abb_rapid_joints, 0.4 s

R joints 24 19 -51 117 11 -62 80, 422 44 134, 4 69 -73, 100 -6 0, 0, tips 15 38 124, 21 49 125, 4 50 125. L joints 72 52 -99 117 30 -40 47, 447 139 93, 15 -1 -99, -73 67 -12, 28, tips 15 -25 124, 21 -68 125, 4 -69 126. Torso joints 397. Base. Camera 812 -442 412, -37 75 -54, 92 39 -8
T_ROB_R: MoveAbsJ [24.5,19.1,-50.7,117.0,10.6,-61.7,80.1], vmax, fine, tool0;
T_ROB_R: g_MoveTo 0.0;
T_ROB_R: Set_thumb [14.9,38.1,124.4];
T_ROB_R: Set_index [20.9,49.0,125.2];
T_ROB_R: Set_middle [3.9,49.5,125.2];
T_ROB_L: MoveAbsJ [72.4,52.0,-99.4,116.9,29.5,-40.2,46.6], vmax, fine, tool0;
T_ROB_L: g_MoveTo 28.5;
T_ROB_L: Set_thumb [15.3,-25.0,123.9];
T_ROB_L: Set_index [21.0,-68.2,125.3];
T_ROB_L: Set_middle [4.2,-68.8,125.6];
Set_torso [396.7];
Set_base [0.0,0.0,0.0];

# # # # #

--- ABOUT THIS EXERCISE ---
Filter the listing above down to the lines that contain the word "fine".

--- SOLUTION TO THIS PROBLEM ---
T_ROB_R: MoveAbsJ [24.5,19.1,-50.7,117.0,10.6,-61.7,80.1], vmax, fine, tool0;
T_ROB_L: MoveAbsJ [72.4,52.0,-99.4,116.9,29.5,-40.2,46.6], vmax, fine, tool0;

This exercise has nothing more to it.